Remus Lupin was tied up in red ribbons, and only ribbons, with a large bow over his mouth. Tonks lit up like she was Ron Weasley getting a Dagwood. She grabbed the coupon from the goblin's hand and tucked her new boy toy under her other arm and ran out of the bank. The others present covered their eyes and hoped for a drive-by obliviation.

"Remus shouldn't have made that last deal," Sirius chuckled. "I bet he's forgotten all about it, but I haven't. Bwahahahaha!"

"Okay, so Harry Potter," Sirius said. "You get everything else. Which basically means, my motorcycle, Grimmauld Place, and the stuff inside. There was a sizable pile of gold, but I spent all that on Lucius getting kicked in the crotch daily by goblins. I think it's gold well spent. Have fun and don't be afraid to ask Hermione to borrow some of my library from time to time. Don't be a mopy face and know that we love ya, bye!"
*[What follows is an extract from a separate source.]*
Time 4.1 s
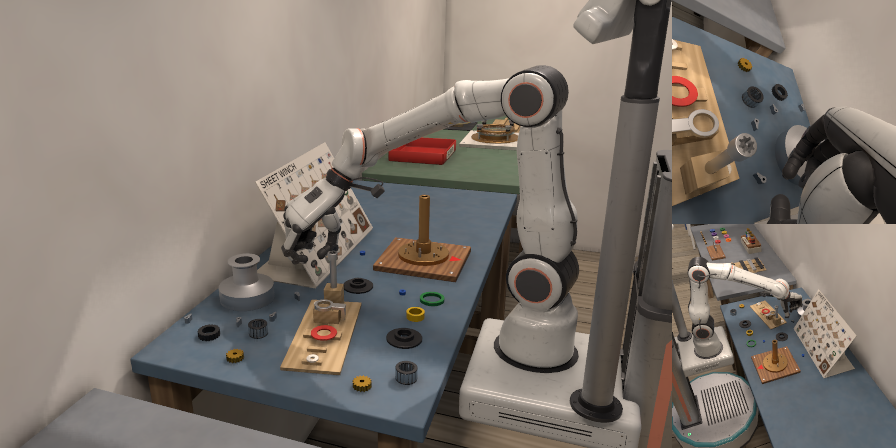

"Draco, it's been two weeks, you can put the bag of burning excrement down now," Lucius said with a wince as he sat down.

"I can't, I really, really tried, but I can't let go," Draco said with tears running down his face.

"Oh dear," Narcissa gasped in realization. "Sirius said 'at least a week' but he never gave an actual end."

She stuck her head up in the air and sniffed. "We shall have to hire the greatest cursebreakers to take care of this."

And that's when the photo album opened up to show her 3rd year school photo: acne, big hair, gangly limbs and all. With the day already ruined, Narcissa decided to go back to her room and enjoy Sirius' only positive present, which she had named "Mr. Big."


Ron Weasley finally finished his sandwich. He leaned back, patting his bulging stomach and smiled. It had been the greatest three weeks of his life.


"Must escape," Remus said as he crawled to the door. "Must seek help."

"Ohohohohohohoh!" came a familiar voice from behind him. He slowly turned around to see Tonks all set up to have cosplay sex with a purple latex outfit, sea green hair and a pair of little black wings from her head and another, larger pair from her waist. "You won't escape that easily, my pretty! If you can move, you still have energy for me to absorb!"

"Must... resist..." Remus said before completely failing to resist.


Later at Grimmauld Place, Harry came across a Hermione who was curled up in a chair, nose deep in an issue of Magical Playboy from 1974. He smirked a little and raised an eyebrow, waiting for her to notice his presence. So absorbed in the issue was she, that it was some time before she did realize she wasn't alone.

"I-I-" Hermione stammered while turning a shade of red usually reserved for molten lava. "I read it for the articles!"